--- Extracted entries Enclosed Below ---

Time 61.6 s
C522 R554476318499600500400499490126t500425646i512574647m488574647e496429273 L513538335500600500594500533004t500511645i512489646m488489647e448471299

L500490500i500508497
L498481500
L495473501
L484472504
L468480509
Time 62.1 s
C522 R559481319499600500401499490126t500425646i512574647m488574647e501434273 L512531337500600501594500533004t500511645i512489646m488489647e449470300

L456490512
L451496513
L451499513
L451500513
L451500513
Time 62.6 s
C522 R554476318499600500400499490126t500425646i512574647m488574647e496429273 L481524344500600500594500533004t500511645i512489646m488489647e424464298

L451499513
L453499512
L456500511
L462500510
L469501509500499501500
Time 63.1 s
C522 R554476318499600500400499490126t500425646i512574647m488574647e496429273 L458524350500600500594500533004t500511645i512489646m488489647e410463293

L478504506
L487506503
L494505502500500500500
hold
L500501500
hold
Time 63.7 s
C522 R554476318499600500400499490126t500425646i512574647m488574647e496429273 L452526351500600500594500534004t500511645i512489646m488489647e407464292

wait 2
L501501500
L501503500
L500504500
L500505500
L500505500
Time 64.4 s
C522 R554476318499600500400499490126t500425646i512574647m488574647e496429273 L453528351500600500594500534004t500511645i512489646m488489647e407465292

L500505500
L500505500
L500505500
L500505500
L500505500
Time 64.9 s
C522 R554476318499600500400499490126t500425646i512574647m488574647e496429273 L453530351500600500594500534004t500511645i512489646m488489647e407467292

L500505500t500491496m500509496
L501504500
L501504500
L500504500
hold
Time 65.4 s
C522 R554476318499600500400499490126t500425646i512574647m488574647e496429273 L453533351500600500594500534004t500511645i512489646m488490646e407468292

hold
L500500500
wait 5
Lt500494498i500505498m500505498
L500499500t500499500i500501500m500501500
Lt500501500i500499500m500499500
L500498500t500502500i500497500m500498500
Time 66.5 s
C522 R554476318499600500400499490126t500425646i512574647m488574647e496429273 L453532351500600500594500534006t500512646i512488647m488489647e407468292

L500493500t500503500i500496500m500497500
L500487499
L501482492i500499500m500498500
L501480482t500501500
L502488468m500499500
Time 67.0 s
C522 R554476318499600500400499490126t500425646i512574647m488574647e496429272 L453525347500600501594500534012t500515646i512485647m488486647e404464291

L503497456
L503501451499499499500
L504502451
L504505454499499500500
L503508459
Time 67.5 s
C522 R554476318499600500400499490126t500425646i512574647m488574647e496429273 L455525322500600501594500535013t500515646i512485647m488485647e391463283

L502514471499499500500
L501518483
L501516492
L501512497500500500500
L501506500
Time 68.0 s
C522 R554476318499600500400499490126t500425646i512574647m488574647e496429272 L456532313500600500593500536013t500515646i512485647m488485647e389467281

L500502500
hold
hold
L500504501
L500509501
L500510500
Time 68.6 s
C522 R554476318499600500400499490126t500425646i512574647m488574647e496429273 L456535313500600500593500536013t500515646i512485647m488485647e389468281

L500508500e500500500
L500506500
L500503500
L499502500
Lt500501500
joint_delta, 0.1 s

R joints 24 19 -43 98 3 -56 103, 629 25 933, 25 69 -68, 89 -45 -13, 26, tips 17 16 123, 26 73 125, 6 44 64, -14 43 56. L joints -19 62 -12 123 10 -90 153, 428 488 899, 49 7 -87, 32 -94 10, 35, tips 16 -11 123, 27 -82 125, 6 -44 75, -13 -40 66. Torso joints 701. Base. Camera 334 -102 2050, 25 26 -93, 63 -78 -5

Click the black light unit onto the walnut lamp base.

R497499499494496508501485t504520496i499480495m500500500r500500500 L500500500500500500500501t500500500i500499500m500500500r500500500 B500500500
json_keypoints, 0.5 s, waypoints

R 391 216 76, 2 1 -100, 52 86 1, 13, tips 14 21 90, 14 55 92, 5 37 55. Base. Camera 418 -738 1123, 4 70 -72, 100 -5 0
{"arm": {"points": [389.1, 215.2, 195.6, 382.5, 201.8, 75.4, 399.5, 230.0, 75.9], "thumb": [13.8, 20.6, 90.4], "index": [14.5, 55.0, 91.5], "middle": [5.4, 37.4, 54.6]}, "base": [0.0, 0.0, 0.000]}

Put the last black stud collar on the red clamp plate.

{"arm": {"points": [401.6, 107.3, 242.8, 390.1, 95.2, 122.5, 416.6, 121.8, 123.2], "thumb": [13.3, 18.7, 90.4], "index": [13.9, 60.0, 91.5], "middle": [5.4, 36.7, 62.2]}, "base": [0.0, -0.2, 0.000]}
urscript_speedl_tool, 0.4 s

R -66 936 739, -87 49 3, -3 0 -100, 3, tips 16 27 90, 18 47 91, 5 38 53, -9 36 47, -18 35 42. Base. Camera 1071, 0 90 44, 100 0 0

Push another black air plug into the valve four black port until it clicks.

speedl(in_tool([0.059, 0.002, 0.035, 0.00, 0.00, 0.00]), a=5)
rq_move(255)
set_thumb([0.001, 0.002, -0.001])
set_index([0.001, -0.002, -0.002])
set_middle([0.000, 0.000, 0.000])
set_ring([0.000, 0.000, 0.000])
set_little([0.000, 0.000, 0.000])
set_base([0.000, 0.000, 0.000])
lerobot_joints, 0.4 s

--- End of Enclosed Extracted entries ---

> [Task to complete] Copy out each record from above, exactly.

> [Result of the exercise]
Time 61.6 s
C522 R554476318499600500400499490126t500425646i512574647m488574647e496429273 L513538335500600500594500533004t500511645i512489646m488489647e448471299

L500490500i500508497
L498481500
L495473501
L484472504
L468480509
Time 62.1 s
C522 R559481319499600500401499490126t500425646i512574647m488574647e501434273 L512531337500600501594500533004t500511645i512489646m488489647e449470300

L456490512
L451496513
L451499513
L451500513
L451500513
Time 62.6 s
C522 R554476318499600500400499490126t500425646i512574647m488574647e496429273 L481524344500600500594500533004t500511645i512489646m488489647e424464298

L451499513
L453499512
L456500511
L462500510
L469501509500499501500
Time 63.1 s
C522 R554476318499600500400499490126t500425646i512574647m488574647e496429273 L458524350500600500594500533004t500511645i512489646m488489647e410463293

L478504506
L487506503
L494505502500500500500
hold
L500501500
hold
Time 63.7 s
C522 R554476318499600500400499490126t500425646i512574647m488574647e496429273 L452526351500600500594500534004t500511645i512489646m488489647e407464292

wait 2
L501501500
L501503500
L500504500
L500505500
L500505500
Time 64.4 s
C522 R554476318499600500400499490126t500425646i512574647m488574647e496429273 L453528351500600500594500534004t500511645i512489646m488489647e407465292

L500505500
L500505500
L500505500
L500505500
L500505500
Time 64.9 s
C522 R554476318499600500400499490126t500425646i512574647m488574647e496429273 L453530351500600500594500534004t500511645i512489646m488489647e407467292

L500505500t500491496m500509496
L501504500
L501504500
L500504500
hold
Time 65.4 s
C522 R554476318499600500400499490126t500425646i512574647m488574647e496429273 L453533351500600500594500534004t500511645i512489646m488490646e407468292

hold
L500500500
wait 5
Lt500494498i500505498m500505498
L500499500t500499500i500501500m500501500
Lt500501500i500499500m500499500
L500498500t500502500i500497500m500498500
Time 66.5 s
C522 R554476318499600500400499490126t500425646i512574647m488574647e496429273 L453532351500600500594500534006t500512646i512488647m488489647e407468292

L500493500t500503500i500496500m500497500
L500487499
L501482492i500499500m500498500
L501480482t500501500
L502488468m500499500
Time 67.0 s
C522 R554476318499600500400499490126t500425646i512574647m488574647e496429272 L453525347500600501594500534012t500515646i512485647m488486647e404464291

L503497456
L503501451499499499500
L504502451
L504505454499499500500
L503508459
Time 67.5 s
C522 R554476318499600500400499490126t500425646i512574647m488574647e496429273 L455525322500600501594500535013t500515646i512485647m488485647e391463283

L502514471499499500500
L501518483
L501516492
L501512497500500500500
L501506500
Time 68.0 s
C522 R554476318499600500400499490126t500425646i512574647m488574647e496429272 L456532313500600500593500536013t500515646i512485647m488485647e389467281

L500502500
hold
hold
L500504501
L500509501
L500510500
Time 68.6 s
C522 R554476318499600500400499490126t500425646i512574647m488574647e496429273 L456535313500600500593500536013t500515646i512485647m488485647e389468281

L500508500e500500500
L500506500
L500503500
L499502500
Lt500501500
joint_delta, 0.1 s

R joints 24 19 -43 98 3 -56 103, 629 25 933, 25 69 -68, 89 -45 -13, 26, tips 17 16 123, 26 73 125, 6 44 64, -14 43 56. L joints -19 62 -12 123 10 -90 153, 428 488 899, 49 7 -87, 32 -94 10, 35, tips 16 -11 123, 27 -82 125, 6 -44 75, -13 -40 66. Torso joints 701. Base. Camera 334 -102 2050, 25 26 -93, 63 -78 -5

Click the black light unit onto the walnut lamp base.

R497499499494496508501485t504520496i499480495m500500500r500500500 L500500500500500500500501t500500500i500499500m500500500r500500500 B500500500
json_keypoints, 0.5 s, waypoints

R 391 216 76, 2 1 -100, 52 86 1, 13, tips 14 21 90, 14 55 92, 5 37 55. Base. Camera 418 -738 1123, 4 70 -72, 100 -5 0
{"arm": {"points": [389.1, 215.2, 195.6, 382.5, 201.8, 75.4, 399.5, 230.0, 75.9], "thumb": [13.8, 20.6, 90.4], "index": [14.5, 55.0, 91.5], "middle": [5.4, 37.4, 54.6]}, "base": [0.0, 0.0, 0.000]}

Put the last black stud collar on the red clamp plate.

{"arm": {"points": [401.6, 107.3, 242.8, 390.1, 95.2, 122.5, 416.6, 121.8, 123.2], "thumb": [13.3, 18.7, 90.4], "index": [13.9, 60.0, 91.5], "middle": [5.4, 36.7, 62.2]}, "base": [0.0, -0.2, 0.000]}
urscript_speedl_tool, 0.4 s

R -66 936 739, -87 49 3, -3 0 -100, 3, tips 16 27 90, 18 47 91, 5 38 53, -9 36 47, -18 35 42. Base. Camera 1071, 0 90 44, 100 0 0

Push another black air plug into the valve four black port until it clicks.

speedl(in_tool([0.059, 0.002, 0.035, 0.00, 0.00, 0.00]), a=5)
rq_move(255)
set_thumb([0.001, 0.002, -0.001])
set_index([0.001, -0.002, -0.002])
set_middle([0.000, 0.000, 0.000])
set_ring([0.000, 0.000, 0.000])
set_little([0.000, 0.000, 0.000])
set_base([0.000, 0.000, 0.000])
lerobot_joints, 0.4 s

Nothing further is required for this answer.